我扛着这口锅,满头大汗。不知怎么就想起了田埂上挑烟叶的公公。一担烟叶一百四五十斤,10亩该有多少担这样的烟叶,有多少趟这样的来来回回,他是怎么挑动的呢?也许跳不动。但是。不挑回去又能怎么办呢?沉重的生活压力迫使他挑动了眼前的担子。有多少回汗流大地,有多少回磨破肩背,有多少回绝望放弃,又有多少回努力挣扎。这是中国的一个普通的父亲,这也是中国千千万万,不愿放弃,努力挣扎,希望给儿女更好生活的父亲。

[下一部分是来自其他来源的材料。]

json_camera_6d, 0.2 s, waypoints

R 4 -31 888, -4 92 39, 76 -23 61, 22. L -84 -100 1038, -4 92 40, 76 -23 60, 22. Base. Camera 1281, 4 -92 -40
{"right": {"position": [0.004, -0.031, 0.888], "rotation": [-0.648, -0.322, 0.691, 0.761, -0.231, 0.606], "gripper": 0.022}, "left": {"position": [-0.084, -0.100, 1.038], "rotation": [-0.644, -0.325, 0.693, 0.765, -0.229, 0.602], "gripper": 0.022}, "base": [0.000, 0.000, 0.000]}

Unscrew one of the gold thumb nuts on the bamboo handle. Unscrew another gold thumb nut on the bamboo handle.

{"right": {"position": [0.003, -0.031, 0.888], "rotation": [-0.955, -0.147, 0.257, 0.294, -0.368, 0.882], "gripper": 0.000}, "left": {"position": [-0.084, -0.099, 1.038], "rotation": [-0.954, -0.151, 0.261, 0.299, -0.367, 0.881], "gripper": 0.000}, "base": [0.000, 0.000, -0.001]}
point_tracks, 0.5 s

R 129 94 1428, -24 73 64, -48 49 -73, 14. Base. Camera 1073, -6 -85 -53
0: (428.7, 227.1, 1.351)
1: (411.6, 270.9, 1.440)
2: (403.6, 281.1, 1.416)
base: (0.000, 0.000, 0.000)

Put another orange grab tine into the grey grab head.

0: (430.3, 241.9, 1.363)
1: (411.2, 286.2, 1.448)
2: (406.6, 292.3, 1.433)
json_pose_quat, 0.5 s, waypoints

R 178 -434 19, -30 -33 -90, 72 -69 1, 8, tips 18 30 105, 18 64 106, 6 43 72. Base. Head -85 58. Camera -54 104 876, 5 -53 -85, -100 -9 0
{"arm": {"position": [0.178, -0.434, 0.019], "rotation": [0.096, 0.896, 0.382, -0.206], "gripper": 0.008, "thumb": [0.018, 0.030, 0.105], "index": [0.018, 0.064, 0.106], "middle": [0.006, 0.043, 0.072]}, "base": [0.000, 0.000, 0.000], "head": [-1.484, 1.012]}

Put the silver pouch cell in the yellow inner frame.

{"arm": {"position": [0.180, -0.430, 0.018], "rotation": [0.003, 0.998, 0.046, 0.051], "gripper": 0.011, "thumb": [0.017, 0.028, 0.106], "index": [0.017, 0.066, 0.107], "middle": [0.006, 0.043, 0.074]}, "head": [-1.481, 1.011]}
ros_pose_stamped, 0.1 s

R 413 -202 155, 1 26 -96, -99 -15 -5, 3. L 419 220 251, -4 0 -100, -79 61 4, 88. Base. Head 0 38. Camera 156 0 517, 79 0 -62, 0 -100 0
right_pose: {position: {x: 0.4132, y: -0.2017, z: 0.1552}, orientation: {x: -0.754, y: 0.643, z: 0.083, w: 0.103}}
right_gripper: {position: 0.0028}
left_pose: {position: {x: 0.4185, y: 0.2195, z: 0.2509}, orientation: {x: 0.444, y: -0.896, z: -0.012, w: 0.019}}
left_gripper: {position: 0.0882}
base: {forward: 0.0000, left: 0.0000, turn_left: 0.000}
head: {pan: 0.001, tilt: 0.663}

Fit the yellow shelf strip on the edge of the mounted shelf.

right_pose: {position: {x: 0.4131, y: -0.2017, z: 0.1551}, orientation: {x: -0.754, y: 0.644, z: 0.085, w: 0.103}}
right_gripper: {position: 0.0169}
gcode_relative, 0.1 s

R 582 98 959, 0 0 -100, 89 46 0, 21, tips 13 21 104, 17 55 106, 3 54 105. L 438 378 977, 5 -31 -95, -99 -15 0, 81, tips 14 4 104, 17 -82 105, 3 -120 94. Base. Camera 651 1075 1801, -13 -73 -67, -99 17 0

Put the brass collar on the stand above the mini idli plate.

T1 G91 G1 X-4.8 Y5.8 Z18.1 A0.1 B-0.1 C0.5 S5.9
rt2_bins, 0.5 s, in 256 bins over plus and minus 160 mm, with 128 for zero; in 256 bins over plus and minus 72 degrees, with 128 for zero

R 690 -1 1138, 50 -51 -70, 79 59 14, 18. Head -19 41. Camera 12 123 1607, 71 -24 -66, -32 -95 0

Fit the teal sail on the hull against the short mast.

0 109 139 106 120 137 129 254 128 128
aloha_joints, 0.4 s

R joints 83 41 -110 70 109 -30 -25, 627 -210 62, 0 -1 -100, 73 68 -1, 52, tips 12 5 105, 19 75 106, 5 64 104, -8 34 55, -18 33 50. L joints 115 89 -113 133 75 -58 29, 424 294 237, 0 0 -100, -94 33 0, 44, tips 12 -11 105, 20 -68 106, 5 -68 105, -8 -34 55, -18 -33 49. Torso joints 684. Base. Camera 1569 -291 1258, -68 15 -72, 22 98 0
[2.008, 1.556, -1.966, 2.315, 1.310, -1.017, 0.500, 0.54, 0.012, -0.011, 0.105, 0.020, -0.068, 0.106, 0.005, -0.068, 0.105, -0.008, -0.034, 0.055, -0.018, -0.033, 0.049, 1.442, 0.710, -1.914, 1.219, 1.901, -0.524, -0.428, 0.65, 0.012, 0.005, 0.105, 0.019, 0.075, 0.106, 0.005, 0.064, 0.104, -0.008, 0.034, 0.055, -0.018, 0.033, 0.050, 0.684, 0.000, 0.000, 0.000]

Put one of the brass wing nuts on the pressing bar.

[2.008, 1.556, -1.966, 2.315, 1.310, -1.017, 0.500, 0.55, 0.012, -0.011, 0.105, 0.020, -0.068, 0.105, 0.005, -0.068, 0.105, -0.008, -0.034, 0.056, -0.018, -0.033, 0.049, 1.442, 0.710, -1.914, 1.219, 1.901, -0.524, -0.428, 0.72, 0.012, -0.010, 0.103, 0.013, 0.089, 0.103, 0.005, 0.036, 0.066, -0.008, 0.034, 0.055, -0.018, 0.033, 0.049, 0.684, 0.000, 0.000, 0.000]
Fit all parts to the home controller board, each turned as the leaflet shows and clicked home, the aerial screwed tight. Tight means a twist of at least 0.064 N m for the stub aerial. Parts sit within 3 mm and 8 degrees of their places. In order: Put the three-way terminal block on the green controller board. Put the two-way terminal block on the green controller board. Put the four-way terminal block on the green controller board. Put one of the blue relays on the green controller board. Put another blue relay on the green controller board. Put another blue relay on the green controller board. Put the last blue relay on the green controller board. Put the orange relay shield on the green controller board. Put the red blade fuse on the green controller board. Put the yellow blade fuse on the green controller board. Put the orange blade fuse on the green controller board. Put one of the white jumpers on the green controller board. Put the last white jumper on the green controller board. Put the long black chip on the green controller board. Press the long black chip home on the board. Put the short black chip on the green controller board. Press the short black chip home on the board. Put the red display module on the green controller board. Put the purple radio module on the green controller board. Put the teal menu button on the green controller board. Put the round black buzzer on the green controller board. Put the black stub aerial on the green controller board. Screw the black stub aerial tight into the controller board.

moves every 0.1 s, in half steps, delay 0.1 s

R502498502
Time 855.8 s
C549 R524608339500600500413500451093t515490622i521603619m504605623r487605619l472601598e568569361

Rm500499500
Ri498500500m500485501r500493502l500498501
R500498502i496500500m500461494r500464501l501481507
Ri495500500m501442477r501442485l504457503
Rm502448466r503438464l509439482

父亲也许挑不动烟叶,但是父亲要挑动生活呀。
好吧!现在回家去给公公炖一锅鸡汤吧!明天就给他送过去!祝公公能够早日康复,健康快乐!
朋友的这篇文字质朴而感人,但给我留下更深的印象是——艰难。老人衰老时,下垂的每一寸肌肉与皮肤,是艰难;老人病痛时,每一分每一秒撕裂般的肉体上的痛楚,是艰难;儿女每一日担负的恐惧、惊慌、无奈……也都是艰难。
与朋友一样,这些年,我们或多或少经历过生,也目睹过死。我们看着身边那些曾经如花般灿烂绽放的生命,最终也如花一般枯黄、萎谢、凋落。我们既不舍挚爱亲朋的离开,亦不忍他们遭受肉体上的痛苦,更明白一切不舍终究要舍……于是,我们在不舍与不忍,不舍与无奈中日复一日地经历着众多俗世中的艰难。